- Developer: G.rev
- Publishers: Sega (Arcade) G.rev (Dreamcast)
- Director: Hideyuki Kato
- Designer: Masakazu Takeda
- Programmer: Masakazu Takeda
- Artist: Nanashiki Yamamoto
- Composers: Shinji Hosoe Yousuke Yasui (HD)
- Platforms: Arcade; Dreamcast; PlayStation 3; Xbox 360; Nintendo Switch; PlayStation 4; PlayStation 5; Windows; Xbox Series X/S;
- Release: October 27, 2005 Arcade JP: October 27, 2005; Dreamcast JP: March 23, 2006; PS3, Xbox 360 JP: February 23, 2012; EU: November 9, 2012; NA: November 28, 2012 (PS3); NA: August 25, 2014 (X360); NS, PS4, PS5, Series X/SJP: December 5, 2024; WW: February 6, 2025; WindowsWW: February 6, 2025; ;
- Genre: Shoot 'em up
- Modes: Single-player, multiplayer
- Arcade system: Sega NAOMI

= Under Defeat =

2005 video game

 is a shoot 'em up video game developed by G.rev and released in Japanese arcades in 2005. The game takes place in an alternate reality during World War II, where players control German-speaking characters (dubbed "the Empire") fighting against English-speaking characters ("the Union"). Their vehicles are patterned after those of real-life Allied and Axis powers. A port for the Dreamcast was released in 2006 and marketed as the last game for the system, although two more were released the following year. The game was commercially successful, but received average reviews from critics because of its traditional and derivative gameplay.

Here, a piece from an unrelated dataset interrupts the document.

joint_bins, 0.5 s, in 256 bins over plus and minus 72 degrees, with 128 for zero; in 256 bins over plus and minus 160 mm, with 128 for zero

A high-definition remaster, Under Defeat HD, was released for the PlayStation 3 and Xbox 360 in 2012, published by Rising Star Games. The updated version contains improved visuals, new control scheme options, and a new gameplay mode to adapt the game for 16:9 displays. This version was re-released in arcades as Under Defeat HD+. Another enhanced version by City Connection was released for Nintendo Switch, PlayStation 4, PlayStation 5 and Xbox Series X/S in 2024 in Japan, with Windows port and western release in 2025.

==Gameplay==

The player firing at enemy battleships

In Under Defeat, the player assumes control of a helicopter. The gameplay bears resemblance to early Toaplan games such as Twin Cobra. It uses 3D graphics, and a slightly angled perspective to give the game more depth than most other titles in the genre. The player's helicopter can move in eight directions, though its move speed is fixed in relation to the stage's scroll speed.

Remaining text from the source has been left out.